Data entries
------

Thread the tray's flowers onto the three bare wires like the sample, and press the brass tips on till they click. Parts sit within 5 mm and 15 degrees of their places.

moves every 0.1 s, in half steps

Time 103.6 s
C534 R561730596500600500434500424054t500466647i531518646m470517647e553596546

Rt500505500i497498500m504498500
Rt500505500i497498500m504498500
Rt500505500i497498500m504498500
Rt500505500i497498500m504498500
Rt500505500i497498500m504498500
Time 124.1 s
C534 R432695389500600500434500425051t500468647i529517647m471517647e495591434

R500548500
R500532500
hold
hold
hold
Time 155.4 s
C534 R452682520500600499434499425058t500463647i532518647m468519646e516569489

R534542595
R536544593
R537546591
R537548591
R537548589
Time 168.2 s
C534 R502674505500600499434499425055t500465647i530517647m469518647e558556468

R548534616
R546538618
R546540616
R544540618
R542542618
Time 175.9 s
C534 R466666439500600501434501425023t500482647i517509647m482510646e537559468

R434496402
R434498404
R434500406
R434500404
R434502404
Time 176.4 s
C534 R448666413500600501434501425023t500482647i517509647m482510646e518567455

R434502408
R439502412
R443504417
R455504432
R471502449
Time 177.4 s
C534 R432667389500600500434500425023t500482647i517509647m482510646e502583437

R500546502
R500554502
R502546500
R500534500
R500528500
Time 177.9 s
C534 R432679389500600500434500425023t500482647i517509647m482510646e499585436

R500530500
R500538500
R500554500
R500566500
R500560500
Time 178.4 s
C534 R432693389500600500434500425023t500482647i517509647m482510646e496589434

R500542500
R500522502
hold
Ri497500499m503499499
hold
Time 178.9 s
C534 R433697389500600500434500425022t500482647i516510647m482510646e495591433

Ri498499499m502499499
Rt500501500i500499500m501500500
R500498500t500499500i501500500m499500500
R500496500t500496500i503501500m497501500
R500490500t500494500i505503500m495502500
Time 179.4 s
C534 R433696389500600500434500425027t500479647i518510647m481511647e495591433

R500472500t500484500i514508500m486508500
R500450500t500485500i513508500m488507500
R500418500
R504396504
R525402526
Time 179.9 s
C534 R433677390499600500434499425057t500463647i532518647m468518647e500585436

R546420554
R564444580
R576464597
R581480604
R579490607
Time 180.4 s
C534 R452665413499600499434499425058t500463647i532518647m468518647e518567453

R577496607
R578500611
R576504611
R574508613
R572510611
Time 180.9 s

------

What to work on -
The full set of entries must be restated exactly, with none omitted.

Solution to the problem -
Thread the tray's flowers onto the three bare wires like the sample, and press the brass tips on till they click. Parts sit within 5 mm and 15 degrees of their places.

moves every 0.1 s, in half steps

Time 103.6 s
C534 R561730596500600500434500424054t500466647i531518646m470517647e553596546

Rt500505500i497498500m504498500
Rt500505500i497498500m504498500
Rt500505500i497498500m504498500
Rt500505500i497498500m504498500
Rt500505500i497498500m504498500
Time 124.1 s
C534 R432695389500600500434500425051t500468647i529517647m471517647e495591434

R500548500
R500532500
hold
hold
hold
Time 155.4 s
C534 R452682520500600499434499425058t500463647i532518647m468519646e516569489

R534542595
R536544593
R537546591
R537548591
R537548589
Time 168.2 s
C534 R502674505500600499434499425055t500465647i530517647m469518647e558556468

R548534616
R546538618
R546540616
R544540618
R542542618
Time 175.9 s
C534 R466666439500600501434501425023t500482647i517509647m482510646e537559468

R434496402
R434498404
R434500406
R434500404
R434502404
Time 176.4 s
C534 R448666413500600501434501425023t500482647i517509647m482510646e518567455

R434502408
R439502412
R443504417
R455504432
R471502449
Time 177.4 s
C534 R432667389500600500434500425023t500482647i517509647m482510646e502583437

R500546502
R500554502
R502546500
R500534500
R500528500
Time 177.9 s
C534 R432679389500600500434500425023t500482647i517509647m482510646e499585436

R500530500
R500538500
R500554500
R500566500
R500560500
Time 178.4 s
C534 R432693389500600500434500425023t500482647i517509647m482510646e496589434

R500542500
R500522502
hold
Ri497500499m503499499
hold
Time 178.9 s
C534 R433697389500600500434500425022t500482647i516510647m482510646e495591433

Ri498499499m502499499
Rt500501500i500499500m501500500
R500498500t500499500i501500500m499500500
R500496500t500496500i503501500m497501500
R500490500t500494500i505503500m495502500
Time 179.4 s
C534 R433696389500600500434500425027t500479647i518510647m481511647e495591433

R500472500t500484500i514508500m486508500
R500450500t500485500i513508500m488507500
R500418500
R504396504
R525402526
Time 179.9 s
C534 R433677390499600500434499425057t500463647i532518647m468518647e500585436

R546420554
R564444580
R576464597
R581480604
R579490607
Time 180.4 s
C534 R452665413499600499434499425058t500463647i532518647m468518647e518567453

R577496607
R578500611
R576504611
R574508613
R572510611
Time 180.9 s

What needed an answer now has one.